Charles Wright designed 34 Greene Street. Its façade is divided into four bays with big rectangular windows that are slightly rounded at the top. This cornice is also very pronounced, with detailed molding and a triangular tympanum in the center. The columns have plain circles around the base as well as a quarter way up the shaft, and have a capital at the top. The pilasters on the ground floor are decorated with simple linear and ring moldings.

They are, therefore, two distinct but very similar buildings. They are the same height, with the same number of corresponding floors, and built in the same five-month period of time by two of the most active architects in the SoHo district. In 1872, Duckworth built five more buildings on Greene Street, and Wright worked as the architect at 90 Maiden Lane.

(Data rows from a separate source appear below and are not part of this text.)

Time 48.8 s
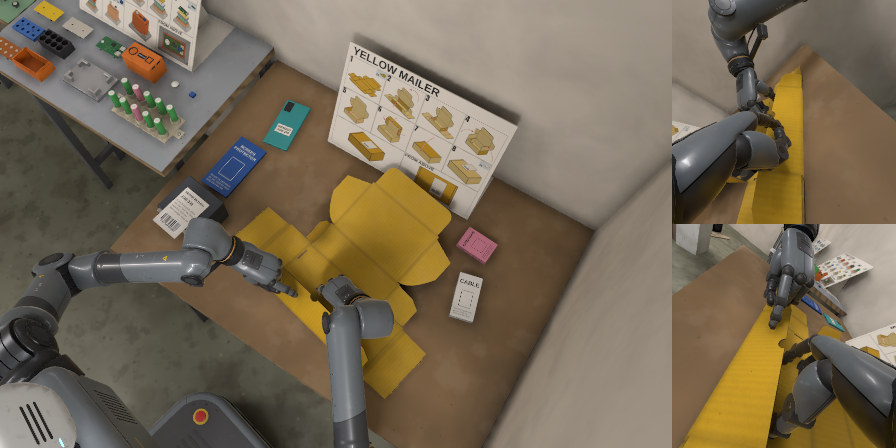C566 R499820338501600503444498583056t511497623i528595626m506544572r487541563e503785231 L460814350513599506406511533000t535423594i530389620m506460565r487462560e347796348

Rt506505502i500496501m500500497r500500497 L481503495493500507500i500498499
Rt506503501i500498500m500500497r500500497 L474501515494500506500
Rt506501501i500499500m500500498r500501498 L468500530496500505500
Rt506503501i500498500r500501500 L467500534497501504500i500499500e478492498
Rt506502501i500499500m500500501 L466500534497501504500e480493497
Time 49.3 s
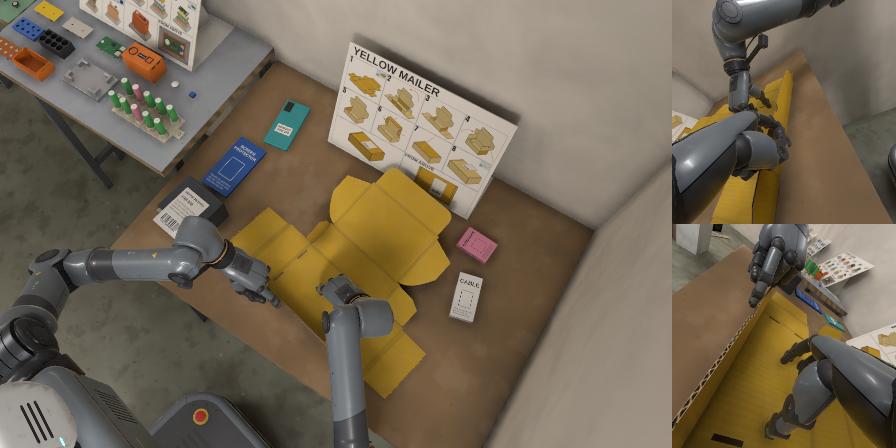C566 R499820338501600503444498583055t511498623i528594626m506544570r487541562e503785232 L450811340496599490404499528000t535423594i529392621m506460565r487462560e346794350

Behind the cast-iron façades, the support frames of the two buildings are absolutely conventional, with brick spine walls and wooden floors. The rear façades are more or less identical, with exposed brickwork and simple rectangular windows. The façades overlooking Greene Street display semi-cylindrical and entasis-less columns, stylized capitals and ashlars. These details are elements of an architectonic lexicon that had been simplified for entrepreneurial purposes, but still evoked classical lines. This element of reduced classicism appealed to the fast-expanding commercial clientele, as it was accessible but still provided a historical element. The use of cast-iron in architecture was an American innovation, and was introduced for the first time in 1848. James Bogardus created a façade of castiron, and discovered that it offered a number of advantages, such as a reduction in costs as compared to building materials such as stone or brick. The castiron was ready-made and had industrially produced architectural elements, making it easy to replace as well as transport. Above all, a cast-iron building could be erected very quickly by simply assembling prefabricated pieces that had previously been laid out on the foundry floor and checked and numbered. Architectural motifs from the Italian Renaissance period and the Beaux-art influence of the second French empire were often used in cast-iron façades that were then painted in neutral shades such as beige to simulate stone.

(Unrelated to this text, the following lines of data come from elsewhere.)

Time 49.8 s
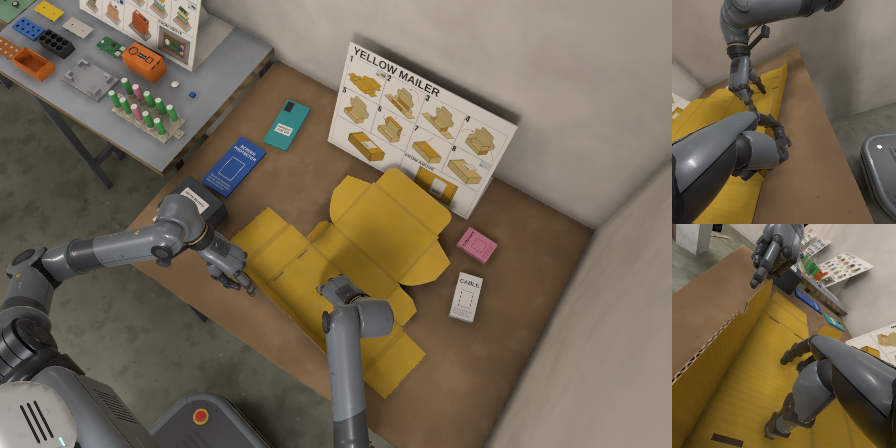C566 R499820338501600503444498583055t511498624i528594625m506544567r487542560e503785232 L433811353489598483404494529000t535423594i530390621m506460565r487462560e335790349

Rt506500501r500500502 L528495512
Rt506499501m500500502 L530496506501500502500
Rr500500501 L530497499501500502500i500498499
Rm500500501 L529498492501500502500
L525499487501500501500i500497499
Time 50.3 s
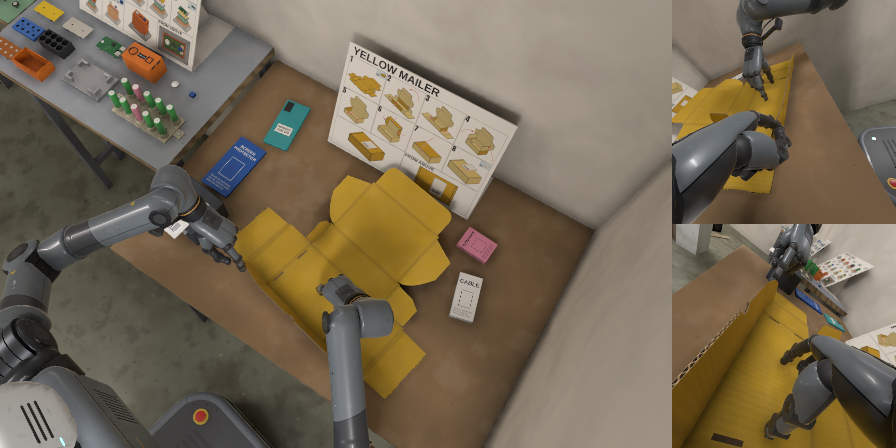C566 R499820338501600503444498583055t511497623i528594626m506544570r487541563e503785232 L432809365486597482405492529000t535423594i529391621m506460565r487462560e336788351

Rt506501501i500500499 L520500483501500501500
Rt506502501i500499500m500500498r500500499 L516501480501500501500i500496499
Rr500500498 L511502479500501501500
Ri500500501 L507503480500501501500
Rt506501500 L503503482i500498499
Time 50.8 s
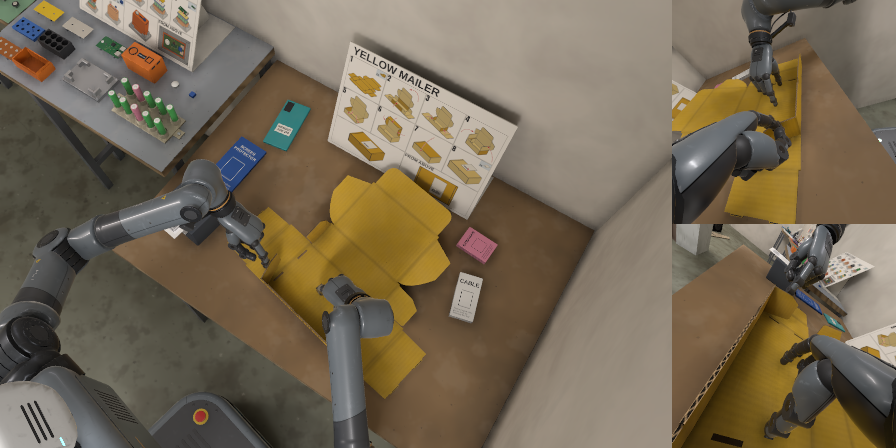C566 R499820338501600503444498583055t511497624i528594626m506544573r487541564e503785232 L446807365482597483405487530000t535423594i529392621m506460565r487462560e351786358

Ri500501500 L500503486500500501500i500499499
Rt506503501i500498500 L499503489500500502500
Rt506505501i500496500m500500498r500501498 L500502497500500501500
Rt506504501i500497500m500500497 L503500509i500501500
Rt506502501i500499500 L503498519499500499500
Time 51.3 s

In the 1960s and 1970s, the cast-iron buildings that had originally housed industrial and manufacturing activities gradually gave way to artists' loft studios and street-level galleries. In 1973, the Landmark Preservation Commission of New York established the 'SoHo Cast-Iron Historic District,' thus safeguarding the architectural patrimony of all 26 blocks located between Houston Street, Crosby Street, Canal Street and West Broadway.